1シーン、1カット登場しただけなのに、妙に印象に残る俳優がいる。二ノ宮隆太郎は、そんなアクの強さを持つ個性派俳優のひとりだ。監督&出演を兼ねた自主映画『魅力の人間』(12)や『枝葉のこと』(17)は海外の映画祭で高く評価され、監督と俳優を兼業しているスタイルと独特な雰囲気が北野武監督を連想させることから「リトルタケシ」とも呼ばれている。

 コワモテ感と愛嬌が不思議なバランスで同居するルックスを生かし、武正晴監督の『アンダードッグ』(20)や藤井道人監督の『ヤクザと家族 The Family』(21)などでチンピラ役を好演。吉田恵輔監督のコメディ映画『神は見返りを求める』(22)でも、1シーンのみの出演ながらインパクトのあるキャラを演じてみせた。

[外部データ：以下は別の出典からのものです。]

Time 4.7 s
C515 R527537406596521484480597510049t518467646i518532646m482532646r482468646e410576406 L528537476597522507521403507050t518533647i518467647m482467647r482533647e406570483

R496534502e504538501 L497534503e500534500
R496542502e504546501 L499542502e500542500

 スクリーンに二ノ宮隆太郎が映っただけで、何か不穏な事件がこれから起きそうな予感がしてくる。そんな注目俳優・二ノ宮隆太郎が監督業に専念し、商業映画デビューを果たしたのが『逃げきれた夢』だ。近年は『由宇子の天秤』(21)や『波紋』(公開中)などますます味のある演技を見せるようになったベテラン俳優・光石研を主演に迎え、人生の岐路に立ったひとりの男の揺れ動く心情を細やかに描いた人間ドラマに仕上げている。

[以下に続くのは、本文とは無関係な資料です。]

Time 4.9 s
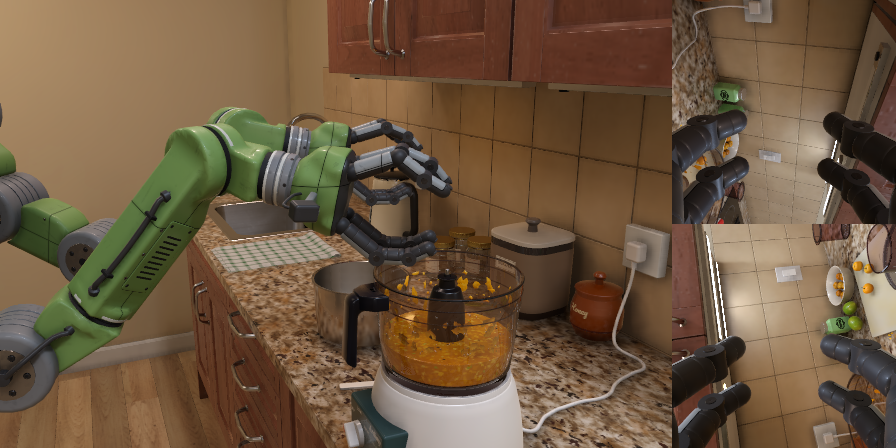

 二ノ宮監督の作品は、いつも不穏な空気が漂っている。前作『お嬢ちゃん』(19)から監督業に専念していたが、萩原みのり演じる主人公の社会に対する苛立ちがヒリヒリするほど伝わってきた。『逃げきれた夢』も、定年を間近に控えた教師が自分のこれまでの人生を振り返り、その虚しさに嗚咽する。二ノ宮監督の現実社会や人間に対する洞察力は、その鋭さゆえに不穏さ、危ういものを感じずにはいられない。